Mentre si spera che i presidenti Usa Donald Trump e cinese Xi Jinping facciano, domani, la pace dei dazi, che sarà al massimo una tregua, la pace trumpiana in Medio Oriente, che era una tregua fragile e instabile, collassa in modo drammatico: com’era stato previsto, Israele coglie un pretesto per riprendere le operazioni militari nella Striscia di Gaza.
In 24 ore, tra martedì e mercoledì, uccide 91 persone, fra cui 24 bambini, e ne ferisce almeno 200, specie a Gaza City e a Khan Younes: cifre date, questa mattina, da Le Monde e attribuite a fonti sanitarie palestinesi.

Hamas accusa Israele di “una violazione chiara e flagrante” degli accordi per il cessate-il-fuoco. Israele replica che è stata Hamas a non rispettare i patti: ha attaccato le truppe israeliane stazionate dietro la linea gialla che ne delimita la presenza nella Striscia – una vittima – e ha restituito resti d’un ostaggio deceduto, parti del cui corpo erano già state recuperate dai militari israeliani.
Da bordo dell’AirForceOne che lo portava dal Giappone alla Corea del Sud, Trump ‘il pacificatore’ avalla l’ennesimo massacro israeliano: “Hanno il diritto di reagire”. E chi aveva sentenziato che, dopo gli screzi per l’attacco al Qatar del 9 settembre, il premier israeliano Benjamin Netanyahu s’era ormai piegato ai diktat di Trump deve forse rivedere le sue analisi.
Gli aerei israeliani hanno lanciato una serie di attacchi sulla Striscia da nord a sud: Netanyahu aveva esplicitamente ordinato che fossero “potenti”, dopo essersi consultato con la sua maggioranza, dove gli estremisti ultra-religiosi non hanno mai cessato di osteggiare la tregua.
L’ufficio del premier giustifica la ripresa delle ostilità con violazioni delle intese da parte di Hamas: la consegna di resti di Ofir Tzafati, un ostaggio il cui corpo era già stato parzialmente recuperato dall’esercito israeliano nel novembre 2023; e il lancio di un razzo con una granata e degli spari contro militari israeliani.
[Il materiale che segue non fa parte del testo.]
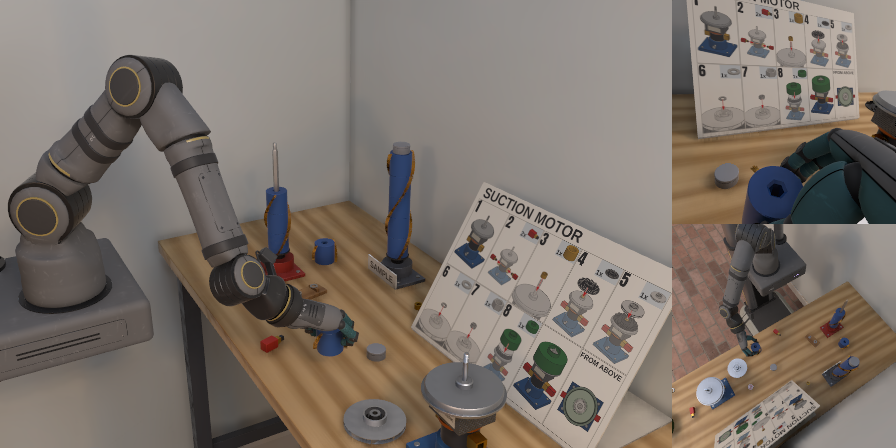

Hamas, a sua volta, accusa Israele di “fabbricare pretesti in vista di nuove mosse aggressive”.
Trump in Asia: in Corea del Sud, Lee e l’Apec prima di Xi
La fine della tregua a Gaza, che potrebbe anche rivelarsi momentanea, fa da contrappunto al viaggio in Asia del magnate presidente, che prosegue in Corea del Sud, con la partecipazione al Vertice dell’Apec e l’incontro con il presidente sud-coreano Lee Jae-myung, insediatosi al potere da meno di cinque mesi. Certo istruito sulle debolezze di Trump, Lee gli dona la copia di una corona d’oro, prima di cominciare a discutere di dazi e di Corea del Nord.
Magari solo per farsi notare, il dittatore nord-coreano Kim Jong-un saluta con un tiro di missili l’arrivo di Trump nella penisola.
L’attenzione è però puntata sull’incontro di domani tra Trump e il presidente cinese Xi Jinping, che – comunque vada, afferma la Cnn – “sarà una vittoria cinese”, che otterrà il ritiro dei dazi del 100% sul suo export negli Stati Uniti senza nulla concedere, a parte la levata delle contro-misure adottate (freno all’export di terre rare e blocco dell’import di soia dagli Usa). Secondo il New York Times, Xi, nel racconto con Trump, si ispira a Lin Zexu, un eroe popolare cinese della Guerra dell’Oppio nel XIX Secolo. Lin era un funzionario dei Qing che mantenne un atteggiamento di sfida di fronte ai britannici: divenne un eroe, ma fu sconfitto, il che non ne fa, probabilmente, il modello giusto cui ispirarsi per Xi.

Domani, i due presidenti non parleranno solo di dazi, ma anche di Fentanyl, del Pacifico, di Taiwan e dell’invasione dell’Ucraina: Trump spera che Xi induca il presidente russo Vladimir Putin al negoziato. Ma i segnali che vengono da Mosca, dopo che Washington ha adottato nuove sanzioni sull’export energetico russo, sono più aggressivi che concilianti, con l’annuncio di un test riuscito d’un nuovo missile a lunga gittata ed a testata atomica il cui nome evoca miticamente sciagure: procellaria, l’eccello che vola nelle tempeste.
Da notare che ieri, proprio mentre Trump riceveva dalla neo-premier giapponese Sanae Takaichi attestazioni d’alleanza, anche per contenere l’influenza della Cina nel Pacifico, Giappone e Cina esprimevano, in contatti diretti, l’interesse a mantenere “relazioni stabili”.